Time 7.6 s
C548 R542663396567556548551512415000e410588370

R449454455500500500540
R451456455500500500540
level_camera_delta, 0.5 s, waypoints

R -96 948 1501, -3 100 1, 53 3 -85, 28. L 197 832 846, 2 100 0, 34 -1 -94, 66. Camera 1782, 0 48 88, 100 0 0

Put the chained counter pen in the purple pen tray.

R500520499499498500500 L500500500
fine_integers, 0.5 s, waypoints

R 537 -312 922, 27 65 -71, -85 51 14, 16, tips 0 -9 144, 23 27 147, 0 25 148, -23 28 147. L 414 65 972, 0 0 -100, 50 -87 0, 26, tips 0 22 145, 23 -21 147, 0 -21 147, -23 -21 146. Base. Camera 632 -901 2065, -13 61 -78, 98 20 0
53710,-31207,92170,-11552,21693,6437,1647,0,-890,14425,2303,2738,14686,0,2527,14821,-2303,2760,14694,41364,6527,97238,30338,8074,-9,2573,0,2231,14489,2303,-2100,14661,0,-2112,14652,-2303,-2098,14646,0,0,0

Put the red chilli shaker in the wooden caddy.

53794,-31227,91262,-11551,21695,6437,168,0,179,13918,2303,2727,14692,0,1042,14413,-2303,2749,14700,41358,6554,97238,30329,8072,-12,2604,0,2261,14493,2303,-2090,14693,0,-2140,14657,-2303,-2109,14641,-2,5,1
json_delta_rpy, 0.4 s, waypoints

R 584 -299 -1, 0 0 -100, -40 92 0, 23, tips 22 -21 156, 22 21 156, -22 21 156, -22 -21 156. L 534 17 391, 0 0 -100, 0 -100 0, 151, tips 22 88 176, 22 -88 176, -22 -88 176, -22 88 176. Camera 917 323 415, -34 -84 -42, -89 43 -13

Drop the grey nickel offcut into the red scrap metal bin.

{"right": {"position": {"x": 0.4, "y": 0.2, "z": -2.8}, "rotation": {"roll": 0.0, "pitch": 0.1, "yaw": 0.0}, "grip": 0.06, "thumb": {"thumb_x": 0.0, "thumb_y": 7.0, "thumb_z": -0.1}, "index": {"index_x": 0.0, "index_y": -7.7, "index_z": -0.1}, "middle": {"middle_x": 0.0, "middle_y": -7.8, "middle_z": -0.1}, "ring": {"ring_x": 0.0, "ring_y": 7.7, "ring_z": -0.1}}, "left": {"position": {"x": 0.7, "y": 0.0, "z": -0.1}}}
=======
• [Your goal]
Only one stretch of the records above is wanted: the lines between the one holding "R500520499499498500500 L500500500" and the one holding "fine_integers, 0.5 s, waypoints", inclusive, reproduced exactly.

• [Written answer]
R500520499499498500500 L500500500
fine_integers, 0.5 s, waypoints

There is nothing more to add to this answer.